New Weapon in the Culture War: Reviving States’ Rights

Written by Brian Melton Thursday, March 03, 2005

Anyone who is paying attention to the culture wars realizes by now that this country is being pulled simultaneously in opposite directions. There are any number of polarizing issues before the people: abortion, euthanasia, homosexuality, social security/welfare, etc. It is notable that these are issues that neither side can compromise upon, and that different areas of the country are handling them differently. Or at least they should be. In reality, we as a nation are neglecting one of the most powerful checks and balances provided by the Founding Fathers, and decisively shutting down the most effective source of pressure relief available to modern America: States’ Rights.
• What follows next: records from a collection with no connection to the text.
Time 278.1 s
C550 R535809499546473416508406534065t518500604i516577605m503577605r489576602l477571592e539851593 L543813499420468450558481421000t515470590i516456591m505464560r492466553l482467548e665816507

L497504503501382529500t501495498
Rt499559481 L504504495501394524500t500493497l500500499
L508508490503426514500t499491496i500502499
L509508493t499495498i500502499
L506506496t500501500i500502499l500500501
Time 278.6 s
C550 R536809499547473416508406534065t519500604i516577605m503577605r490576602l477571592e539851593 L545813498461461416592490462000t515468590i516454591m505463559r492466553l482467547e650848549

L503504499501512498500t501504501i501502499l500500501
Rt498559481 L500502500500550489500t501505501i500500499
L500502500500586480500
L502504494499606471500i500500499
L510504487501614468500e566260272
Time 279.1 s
If a poll were to be taken of the average American, it is doubtful that more than one in two hundred could name all ten of the Bill of Rights. It is even more doubtful that one in one hundred could remember the gist of Amendments Nine and Ten. And yet, it is these two neglected items that have the ability to provide answers:

Amendment IX: The enumeration in the Constitution, of certain rights, shall not be construed to deny or disparage others retained by the people.
Amendment X: The powers not delegated to the United States by the Constitution, nor prohibited by it to the States, are reserved to the States respectively, or to the people.
http://www.usconstitution.net/const.html

What this simply says is that any power not specifically given to the Federal Congress should be exercised by the people on state and local levels. The reasoning is equally simple: Having just overthrown a powerful, tyrannical government, the Founding Fathers wanted all decisions of questionable moral or personal significance to be left as close to the people as possible.
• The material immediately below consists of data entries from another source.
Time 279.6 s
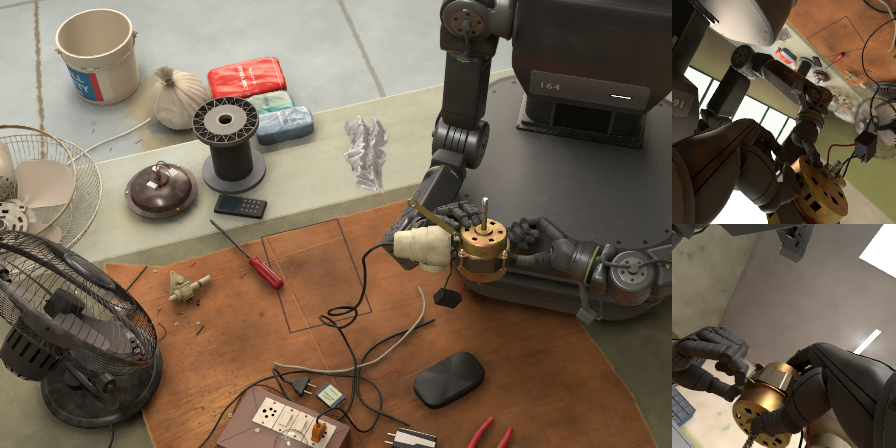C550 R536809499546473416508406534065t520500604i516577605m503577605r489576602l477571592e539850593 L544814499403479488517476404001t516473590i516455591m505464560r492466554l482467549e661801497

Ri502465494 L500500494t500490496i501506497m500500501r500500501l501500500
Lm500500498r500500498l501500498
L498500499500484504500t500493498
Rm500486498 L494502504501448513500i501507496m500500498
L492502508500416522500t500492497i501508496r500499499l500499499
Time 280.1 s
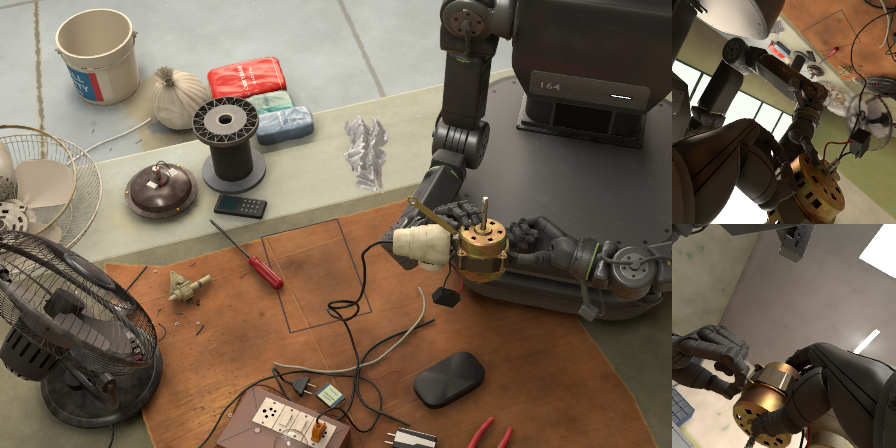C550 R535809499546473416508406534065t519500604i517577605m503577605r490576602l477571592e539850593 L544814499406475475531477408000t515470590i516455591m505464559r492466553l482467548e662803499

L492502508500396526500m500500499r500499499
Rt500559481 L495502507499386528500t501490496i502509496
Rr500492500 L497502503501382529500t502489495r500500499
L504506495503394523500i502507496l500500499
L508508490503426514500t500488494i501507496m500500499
Over the course of time, the central government, abusing the “elastic” clause, has assumed dominance over all aspects of American life, whether enumerated in the Constitution or not. The resulting mess is predictable, and also very useful to various ideologies and political movements. By using the federal government (whether Congress or the judicial branch), minority movements are able to uniformly impress their will onto majorities with impunity.

Consider, for a moment, the items and issues that must be left to the states if the Constitution were actually followed. Prayer in schools, homosexuality, abortion, pornography, environmental issues, social security and welfare are only a few. It should now be evident why the last thing the political left—or even some on the right—wants is for the American people to realize this. For instance, given the opportunity, the voters of 19 states would ban abortion. For the liberal minority in those states—and their brethren in other states—this is unacceptable (Consider the discussion board found here). For all their talk about defending the right to believe what you will and do what you want, the current Constitutional system allows the left in one state to enforce its views onto conservative majorities in others.

If we were to defend and extend States Rights, not developing anything new, simply enforcing the basic Constitutional rights of states as they originally existed, how would we benefit? As a check and balance, it would allow the different states to pursue matters of the conscience (and pocketbook) according to the will of the people who lived in them, as opposed to a vague moral imperative from the urban population centers in the northeast and on the west coast. If New Jersey wants to preach secular humanism in its schools, why should that affect Tennessee or Georgia? From a practical conservative perspective, this would have the immediate effect of banning abortion in nineteen states, restoring fair laws, and giving the chore of revamping education back to the people most concerned with it. For the liberal, those states preferring that way of life would of course still be able to enforce whatever moral or cultural stance they liked.

This would, of course, result in an uncomfortable atmosphere in many states for people of one or the other persuasion. Hence, another bit of genius built into the Constitution: People can move from state-to-state freely. If you are not allowed to home school your children in one state, you can move to one that protects your right. If you feel like your children are somehow harmed by prayer in school, move to a state that bans it. This would act as a way to for the country to let off steam by providing an exit for unhappy minorities. As it stands, if you have any disagreement with the status quo, all you can do is complain and file lawsuits, because the same standard is universally enforced. If things worked as they should, you could take your family to a more friendly, more sensible pasture somewhere else.

It would also allow Christians and conservatives to revive John Winthrop’s dream of a City on a Hill. I, for one, am fully willing to place conservative Christian moral, political, and economic philosophy into practice against most anything liberal. As time passes, the basic systems will either excel or fall apart. Let the rubber meet the road, and that will settle many disagreements.

It is also worth mentioning that there are some practices that the Founding Fathers did not foresee, or did not adequately deal with. Abortion on demand, for instance, is not a viable moral choice for a state or its people. The Founders would not have given the Constitution the ability to ban abortion, for the simple reason that the practice is so morally self refuting that it did not bear mentioning any more than murder or rape. Still, even now were we to include it (inappropriately) in the category of “optional” and allow some states to retain it while letting others ban it, we would save thousands of lives as a result. It is not the best option, but possibly a step closer to the ultimate goal of a complete ban of abortion on demand.

Will such “radical” ideas come to pass in modern America, actually taking the Constitution at its word? Probably not, but even now, our own shortsightedness can do nothing to obscure the wisdom of the Founders, who actually planned and provided a workable answer to the situation we face today.